Nessa capa ele usa propositadamente um estilo de letra bem cafona, mas popular nos primeiros anos da internet, e ainda um pseudo-código de barras onde se lê ‘hours’ e ‘bowie’ com números por letras alternados. O sub-tema do álbum é um tipo de aceitação à tecnologia à qual foi primeiro resistente, e depois entusiasta, mas que ainda acha bizarra.

A persona de Bowie dos anos 90 resistente à tecnologia morre e renasce um novo Bowie de cabelo longo, moderno, descolado.

Era 1998 e Bowie tinha um portal chamado bowienet que funcionava até como provedor de internet por um tempo, e se manteve depois como um fórum.

É nessa época que David criou um concurso para criar a letra de ‘What’s Really Happening?’, prometendo os créditos, um prêmio em dinheiro, uma assinatura anual da Rolling Stone, e a oportunidade de visitá-los no estúdio. Quem ganhou foi um fã chamado Alex Grant -ganhando de milhares de outros fãs, incluindo membros do The Cure. Alex Grant gravou os coros junto com um amigo num estúdio em NY.

Em ‘Hours’ há também algumas músicas que foram gravadas para o lançamento do game Omikron em cuja produção David se envolveu. Entre as músicas há uma quase continuação da Sons of the silent age chamada ‘New angels of promise’ (na letra até menciona ‘somos aqueles silenciosos’).

‘A Small Plot of Land’

E como era esse Bowie desconfiado desse novo mundo da tecnologia ?

Em meados dos 90 Bowie parte desde uma vaga ideia de um assassinato de uma jovem (uma estória vagamente inspirada em Twin Peaks) para montar um disco conceitual com o nome provisõrio de ‘Leon takes Outside’. O conceito seria em torno da tecnologia e as mesmas sociedades disfuncionais que ele cantava nos anos 70, mas agora nos 90.
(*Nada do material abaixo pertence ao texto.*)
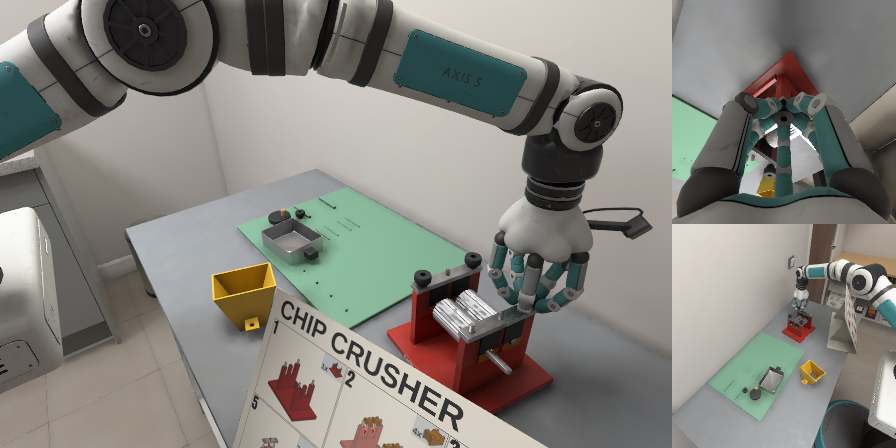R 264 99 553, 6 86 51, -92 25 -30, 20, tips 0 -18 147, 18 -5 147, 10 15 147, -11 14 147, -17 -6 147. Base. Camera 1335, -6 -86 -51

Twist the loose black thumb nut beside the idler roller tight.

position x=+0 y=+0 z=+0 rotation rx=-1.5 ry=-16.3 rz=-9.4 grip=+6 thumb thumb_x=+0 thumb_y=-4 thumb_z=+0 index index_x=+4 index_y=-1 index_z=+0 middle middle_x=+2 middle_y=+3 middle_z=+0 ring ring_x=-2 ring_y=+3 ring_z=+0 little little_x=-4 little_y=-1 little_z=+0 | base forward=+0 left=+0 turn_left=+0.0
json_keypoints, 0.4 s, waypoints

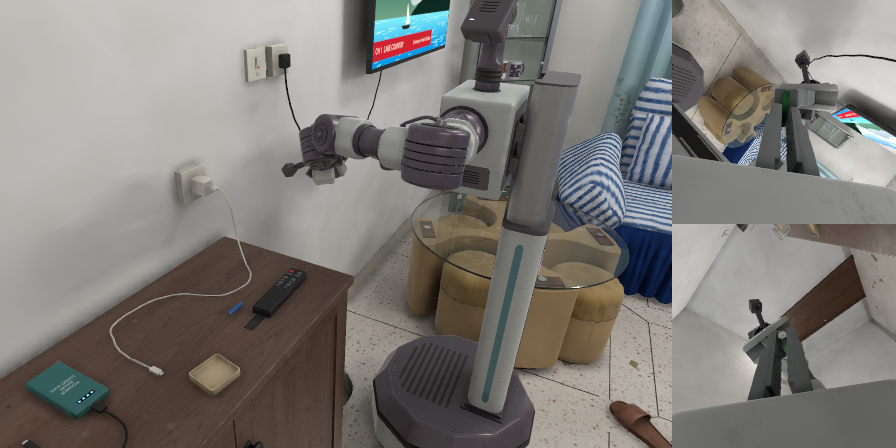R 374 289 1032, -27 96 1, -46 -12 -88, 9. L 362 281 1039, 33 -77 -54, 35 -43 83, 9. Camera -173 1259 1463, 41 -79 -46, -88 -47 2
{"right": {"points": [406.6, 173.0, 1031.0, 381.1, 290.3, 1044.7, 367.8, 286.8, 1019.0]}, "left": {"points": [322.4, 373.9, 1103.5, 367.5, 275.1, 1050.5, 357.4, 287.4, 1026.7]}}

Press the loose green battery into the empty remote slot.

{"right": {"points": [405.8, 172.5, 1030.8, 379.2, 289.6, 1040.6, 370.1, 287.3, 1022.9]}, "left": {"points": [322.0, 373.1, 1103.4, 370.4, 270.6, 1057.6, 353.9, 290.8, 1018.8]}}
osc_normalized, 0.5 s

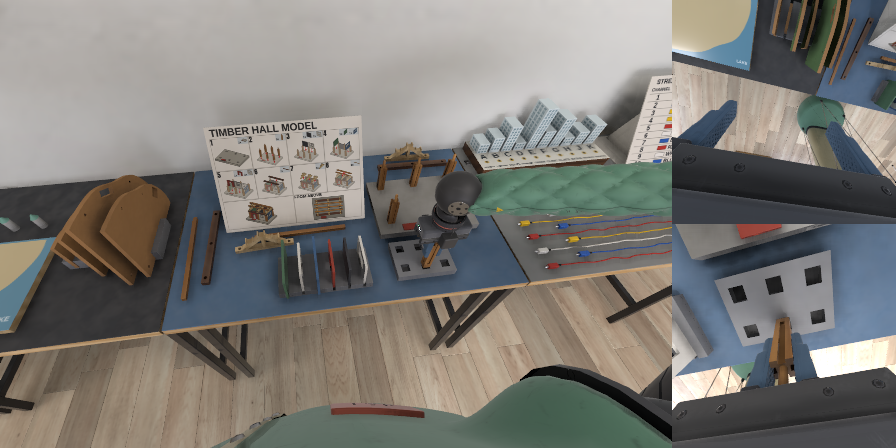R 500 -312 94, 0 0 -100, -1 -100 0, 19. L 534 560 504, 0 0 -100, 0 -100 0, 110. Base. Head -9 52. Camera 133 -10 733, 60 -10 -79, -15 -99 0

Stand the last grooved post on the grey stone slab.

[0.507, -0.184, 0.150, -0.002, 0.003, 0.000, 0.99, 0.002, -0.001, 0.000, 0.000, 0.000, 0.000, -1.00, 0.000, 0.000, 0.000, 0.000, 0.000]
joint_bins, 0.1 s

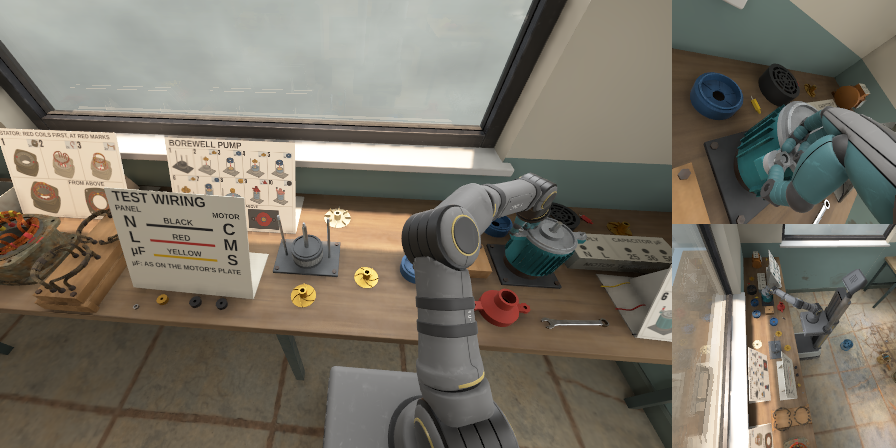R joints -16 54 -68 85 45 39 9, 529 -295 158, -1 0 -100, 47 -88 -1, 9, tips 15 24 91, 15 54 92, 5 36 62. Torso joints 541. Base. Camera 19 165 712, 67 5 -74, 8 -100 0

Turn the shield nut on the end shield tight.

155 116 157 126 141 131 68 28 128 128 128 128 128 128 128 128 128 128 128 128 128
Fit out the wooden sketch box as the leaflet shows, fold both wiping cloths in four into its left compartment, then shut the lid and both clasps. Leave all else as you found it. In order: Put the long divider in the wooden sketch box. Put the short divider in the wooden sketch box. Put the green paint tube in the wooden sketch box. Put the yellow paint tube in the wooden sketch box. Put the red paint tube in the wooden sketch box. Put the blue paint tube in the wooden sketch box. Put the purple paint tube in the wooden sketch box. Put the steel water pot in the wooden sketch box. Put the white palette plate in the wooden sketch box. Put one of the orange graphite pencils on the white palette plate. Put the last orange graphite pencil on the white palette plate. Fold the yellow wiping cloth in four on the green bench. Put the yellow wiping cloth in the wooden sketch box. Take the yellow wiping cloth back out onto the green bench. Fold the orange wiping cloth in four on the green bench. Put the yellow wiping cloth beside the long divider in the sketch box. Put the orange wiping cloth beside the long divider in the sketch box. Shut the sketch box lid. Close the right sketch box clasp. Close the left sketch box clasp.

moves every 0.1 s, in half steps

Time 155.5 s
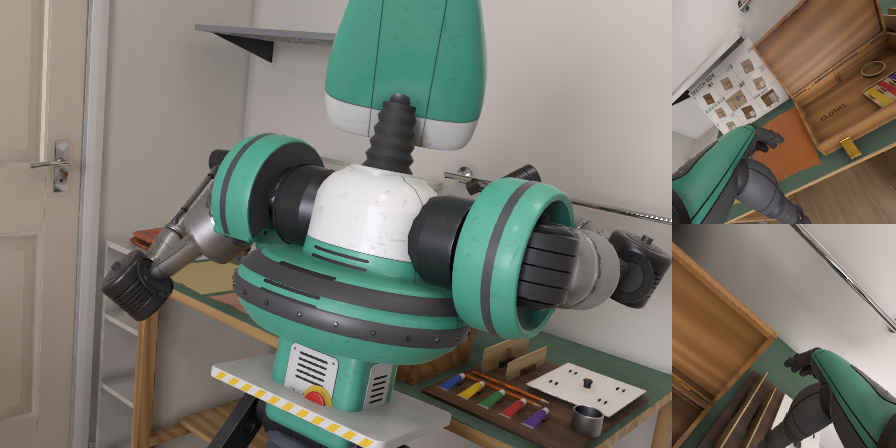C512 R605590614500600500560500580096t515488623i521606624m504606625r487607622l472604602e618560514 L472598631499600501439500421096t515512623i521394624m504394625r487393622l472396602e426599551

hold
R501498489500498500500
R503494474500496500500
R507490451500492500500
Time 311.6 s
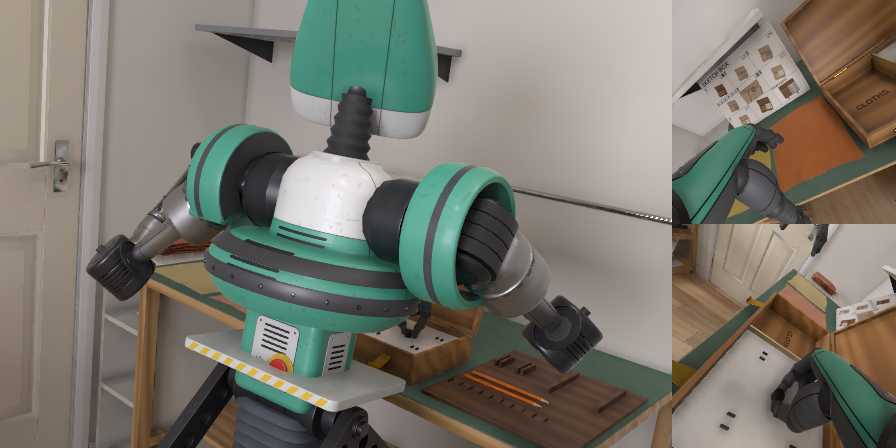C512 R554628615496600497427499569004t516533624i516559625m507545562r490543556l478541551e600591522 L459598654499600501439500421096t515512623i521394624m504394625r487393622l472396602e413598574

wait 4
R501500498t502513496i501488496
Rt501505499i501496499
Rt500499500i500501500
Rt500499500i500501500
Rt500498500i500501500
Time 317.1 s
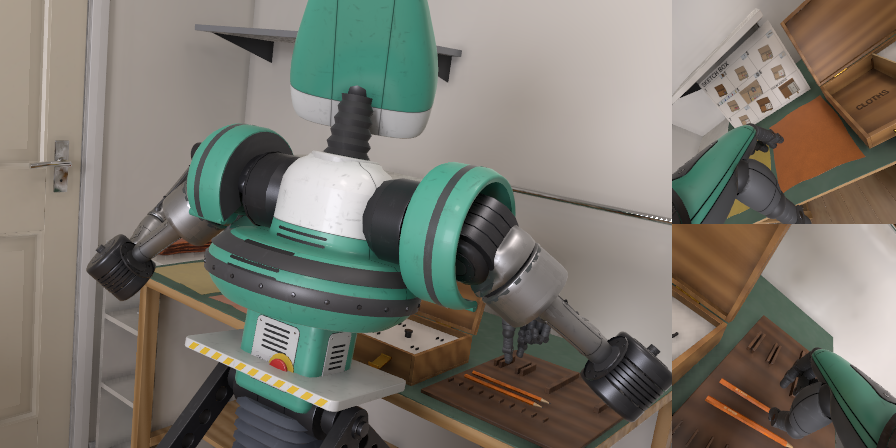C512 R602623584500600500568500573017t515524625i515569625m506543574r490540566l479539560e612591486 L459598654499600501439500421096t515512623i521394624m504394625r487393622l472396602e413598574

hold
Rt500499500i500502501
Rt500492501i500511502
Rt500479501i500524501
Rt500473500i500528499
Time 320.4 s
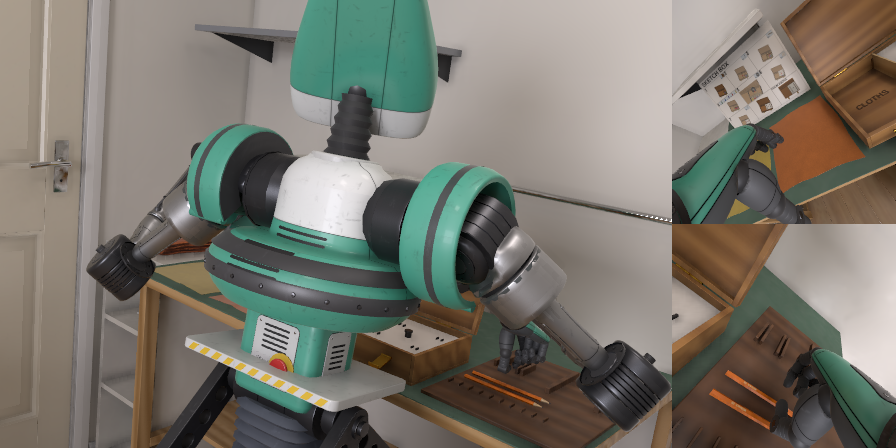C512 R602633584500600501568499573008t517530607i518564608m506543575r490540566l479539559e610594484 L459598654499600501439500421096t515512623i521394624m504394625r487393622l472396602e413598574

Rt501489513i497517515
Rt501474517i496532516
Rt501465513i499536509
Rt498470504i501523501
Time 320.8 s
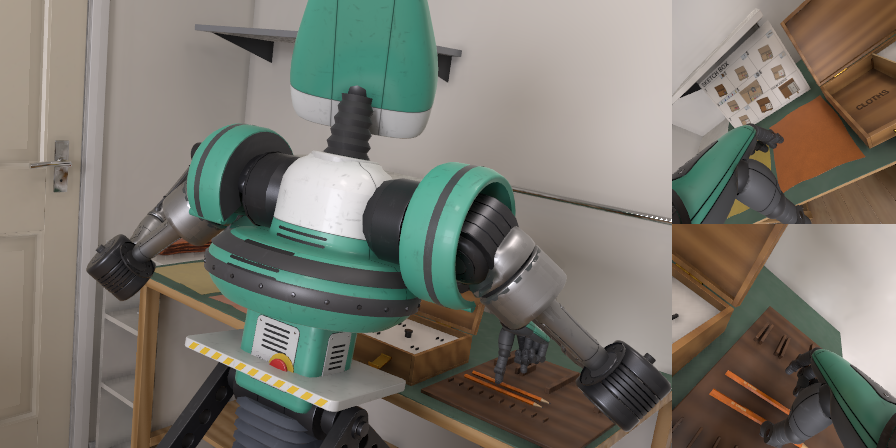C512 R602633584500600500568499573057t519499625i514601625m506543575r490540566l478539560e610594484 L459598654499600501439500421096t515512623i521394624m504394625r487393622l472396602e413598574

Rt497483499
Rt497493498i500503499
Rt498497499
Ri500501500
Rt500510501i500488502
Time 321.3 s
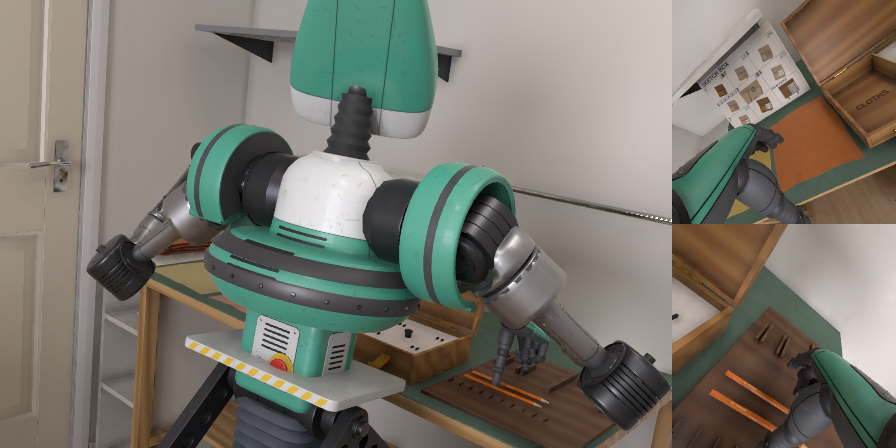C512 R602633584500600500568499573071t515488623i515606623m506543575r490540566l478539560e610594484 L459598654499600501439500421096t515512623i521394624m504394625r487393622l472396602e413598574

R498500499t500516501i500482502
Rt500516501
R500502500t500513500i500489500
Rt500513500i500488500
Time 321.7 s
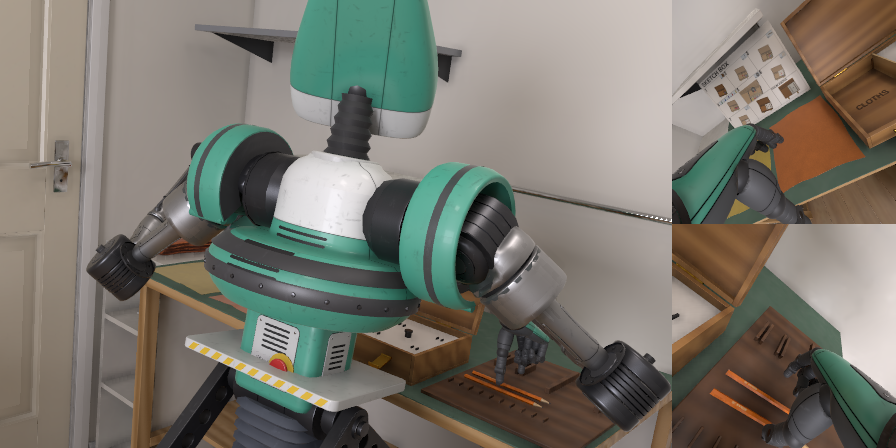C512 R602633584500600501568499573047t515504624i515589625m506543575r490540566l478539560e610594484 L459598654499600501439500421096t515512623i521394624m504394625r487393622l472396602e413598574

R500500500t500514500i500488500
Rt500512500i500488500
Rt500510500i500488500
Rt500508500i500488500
Após as sessões de gravação, chama novamente o seu já velho colaborador Brian Eno para ajudá-lo a transformar as gravações acústicas em algo mais eletrônico, mais impessoal, as distorções ajudando numa visão de um mundo distópico e menos familiar.

O resultado é um disco bem inovador chamado ‘Outside’. É todo um álbum com muita experimentação em overdubbing, um toque de rock inndustrial e com muitas distorções em todos e cada um dos instrumentos e na voz de David declamando poesias do submundo em que o investigador Nathan Adler se mete investigando o assassinato de uma menina de 14 anos. As letras sugerem essa disfunção, violência, sanidade versus loucura e outras inquietações da vida moderna.

A música mais divulgada do álbum foi ‘Hallo Spaceboy’ com uma nova interpretação do mesmo Major Tom, space Boy tendo que enfrentar os anos 90 com esse caos o matando, mas a poeira da lua irá cobri-lo. Também pode ser interpretada como um investigador interpelando o assassino-protagonista da trama (você quer ser livre, não quer? vc gosta de meninas ou meninos? É confuso em hoje dia), sim, como tudo tem camadas, algumas delas nos levam muito longe…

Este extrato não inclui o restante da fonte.